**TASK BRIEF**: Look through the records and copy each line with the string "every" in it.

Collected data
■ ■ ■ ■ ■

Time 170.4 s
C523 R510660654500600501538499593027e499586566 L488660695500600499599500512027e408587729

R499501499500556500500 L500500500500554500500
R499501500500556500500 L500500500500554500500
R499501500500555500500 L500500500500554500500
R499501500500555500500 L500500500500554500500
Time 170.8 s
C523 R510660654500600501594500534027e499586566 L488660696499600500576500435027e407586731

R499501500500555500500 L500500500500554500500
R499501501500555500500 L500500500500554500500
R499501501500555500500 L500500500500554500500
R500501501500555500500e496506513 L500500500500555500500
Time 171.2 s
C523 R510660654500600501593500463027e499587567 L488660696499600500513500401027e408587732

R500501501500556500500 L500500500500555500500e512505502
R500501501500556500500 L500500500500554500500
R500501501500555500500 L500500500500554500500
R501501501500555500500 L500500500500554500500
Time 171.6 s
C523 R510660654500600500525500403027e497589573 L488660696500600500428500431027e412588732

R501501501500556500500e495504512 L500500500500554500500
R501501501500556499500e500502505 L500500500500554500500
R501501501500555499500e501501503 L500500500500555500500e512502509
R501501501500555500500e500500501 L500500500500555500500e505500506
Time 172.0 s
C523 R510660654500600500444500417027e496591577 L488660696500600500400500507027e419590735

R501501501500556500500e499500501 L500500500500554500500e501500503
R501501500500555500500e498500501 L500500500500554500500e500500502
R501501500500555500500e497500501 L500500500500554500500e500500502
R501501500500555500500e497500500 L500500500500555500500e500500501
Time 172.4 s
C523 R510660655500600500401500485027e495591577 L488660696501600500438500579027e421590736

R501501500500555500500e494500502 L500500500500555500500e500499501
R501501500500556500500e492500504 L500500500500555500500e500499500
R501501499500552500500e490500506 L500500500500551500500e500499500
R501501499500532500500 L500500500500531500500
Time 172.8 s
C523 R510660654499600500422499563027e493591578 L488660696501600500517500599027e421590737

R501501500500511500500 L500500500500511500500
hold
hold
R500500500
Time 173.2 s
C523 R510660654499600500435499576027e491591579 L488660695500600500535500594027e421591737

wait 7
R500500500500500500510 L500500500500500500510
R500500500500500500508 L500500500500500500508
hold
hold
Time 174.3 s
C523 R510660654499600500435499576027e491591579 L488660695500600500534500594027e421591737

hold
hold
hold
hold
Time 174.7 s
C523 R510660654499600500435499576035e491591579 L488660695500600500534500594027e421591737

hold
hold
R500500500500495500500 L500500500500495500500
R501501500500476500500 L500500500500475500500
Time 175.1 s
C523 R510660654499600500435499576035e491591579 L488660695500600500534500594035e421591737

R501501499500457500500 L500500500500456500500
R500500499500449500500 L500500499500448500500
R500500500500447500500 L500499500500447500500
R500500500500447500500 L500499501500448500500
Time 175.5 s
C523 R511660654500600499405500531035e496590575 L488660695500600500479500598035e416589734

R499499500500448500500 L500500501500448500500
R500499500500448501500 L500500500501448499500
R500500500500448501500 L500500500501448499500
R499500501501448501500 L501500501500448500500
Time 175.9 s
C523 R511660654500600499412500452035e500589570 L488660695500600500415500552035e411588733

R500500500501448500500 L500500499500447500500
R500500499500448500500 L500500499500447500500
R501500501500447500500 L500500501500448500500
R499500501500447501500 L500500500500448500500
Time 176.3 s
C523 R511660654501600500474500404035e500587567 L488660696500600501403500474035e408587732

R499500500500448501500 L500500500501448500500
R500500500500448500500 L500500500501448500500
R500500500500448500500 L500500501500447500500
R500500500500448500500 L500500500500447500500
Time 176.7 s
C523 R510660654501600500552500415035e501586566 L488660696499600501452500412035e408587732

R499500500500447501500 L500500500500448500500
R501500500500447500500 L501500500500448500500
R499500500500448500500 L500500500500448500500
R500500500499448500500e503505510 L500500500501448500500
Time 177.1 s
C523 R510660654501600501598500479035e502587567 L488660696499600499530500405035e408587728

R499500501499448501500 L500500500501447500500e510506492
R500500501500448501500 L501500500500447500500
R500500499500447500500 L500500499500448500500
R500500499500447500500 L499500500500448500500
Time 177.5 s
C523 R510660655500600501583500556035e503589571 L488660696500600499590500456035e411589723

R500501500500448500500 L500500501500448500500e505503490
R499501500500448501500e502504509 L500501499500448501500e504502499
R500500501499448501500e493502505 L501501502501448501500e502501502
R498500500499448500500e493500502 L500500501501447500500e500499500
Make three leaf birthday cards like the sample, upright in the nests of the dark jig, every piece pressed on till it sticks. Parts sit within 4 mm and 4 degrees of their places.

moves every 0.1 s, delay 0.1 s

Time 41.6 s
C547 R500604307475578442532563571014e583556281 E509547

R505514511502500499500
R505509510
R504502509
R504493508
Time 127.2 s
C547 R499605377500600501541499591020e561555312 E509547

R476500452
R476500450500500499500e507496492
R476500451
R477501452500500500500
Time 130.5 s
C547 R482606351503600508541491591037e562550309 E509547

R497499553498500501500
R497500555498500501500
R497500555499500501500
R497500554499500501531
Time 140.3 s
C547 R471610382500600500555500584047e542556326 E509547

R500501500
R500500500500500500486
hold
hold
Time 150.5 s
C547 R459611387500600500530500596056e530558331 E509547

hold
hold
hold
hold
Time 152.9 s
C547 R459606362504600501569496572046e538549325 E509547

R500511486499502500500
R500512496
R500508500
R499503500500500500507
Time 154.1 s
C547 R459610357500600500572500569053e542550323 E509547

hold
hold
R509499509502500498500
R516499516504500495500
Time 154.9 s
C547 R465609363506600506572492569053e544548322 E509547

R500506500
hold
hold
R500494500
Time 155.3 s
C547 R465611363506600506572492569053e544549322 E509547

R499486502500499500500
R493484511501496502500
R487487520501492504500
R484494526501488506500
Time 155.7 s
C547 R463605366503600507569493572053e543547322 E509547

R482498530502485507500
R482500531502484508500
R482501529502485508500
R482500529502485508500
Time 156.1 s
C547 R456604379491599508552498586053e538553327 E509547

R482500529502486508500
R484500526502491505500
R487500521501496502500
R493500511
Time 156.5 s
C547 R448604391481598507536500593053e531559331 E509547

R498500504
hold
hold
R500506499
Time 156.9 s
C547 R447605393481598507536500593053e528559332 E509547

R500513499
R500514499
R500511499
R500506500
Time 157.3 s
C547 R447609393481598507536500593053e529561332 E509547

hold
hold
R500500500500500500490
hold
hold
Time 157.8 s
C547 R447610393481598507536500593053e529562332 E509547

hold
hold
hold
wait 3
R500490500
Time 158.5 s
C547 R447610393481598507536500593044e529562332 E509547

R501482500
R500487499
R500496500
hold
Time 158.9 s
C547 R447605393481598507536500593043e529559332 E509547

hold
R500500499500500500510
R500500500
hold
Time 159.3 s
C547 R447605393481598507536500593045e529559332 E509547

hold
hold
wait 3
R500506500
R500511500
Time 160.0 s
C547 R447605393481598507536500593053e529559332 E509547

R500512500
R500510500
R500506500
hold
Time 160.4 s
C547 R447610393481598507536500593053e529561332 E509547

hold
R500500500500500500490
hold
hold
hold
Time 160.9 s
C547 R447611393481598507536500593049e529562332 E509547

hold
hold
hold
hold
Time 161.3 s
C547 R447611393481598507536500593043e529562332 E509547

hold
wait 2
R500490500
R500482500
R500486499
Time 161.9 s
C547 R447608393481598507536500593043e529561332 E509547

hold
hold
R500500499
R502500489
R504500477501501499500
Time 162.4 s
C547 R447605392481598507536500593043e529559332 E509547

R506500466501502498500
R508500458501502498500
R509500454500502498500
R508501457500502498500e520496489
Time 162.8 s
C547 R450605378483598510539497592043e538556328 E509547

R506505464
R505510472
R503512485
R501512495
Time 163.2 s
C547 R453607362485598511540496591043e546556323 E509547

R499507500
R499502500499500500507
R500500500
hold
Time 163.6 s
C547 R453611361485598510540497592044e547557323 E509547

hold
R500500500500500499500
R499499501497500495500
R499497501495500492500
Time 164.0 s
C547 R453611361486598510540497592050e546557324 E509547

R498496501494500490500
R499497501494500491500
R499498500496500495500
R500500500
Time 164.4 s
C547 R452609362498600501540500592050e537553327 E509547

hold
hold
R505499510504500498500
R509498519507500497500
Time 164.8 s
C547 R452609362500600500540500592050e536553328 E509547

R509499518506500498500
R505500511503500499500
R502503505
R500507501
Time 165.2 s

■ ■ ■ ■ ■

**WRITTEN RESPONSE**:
Make three leaf birthday cards like the sample, upright in the nests of the dark jig, every piece pressed on till it sticks. Parts sit within 4 mm and 4 degrees of their places.
moves every 0.1 s, delay 0.1 s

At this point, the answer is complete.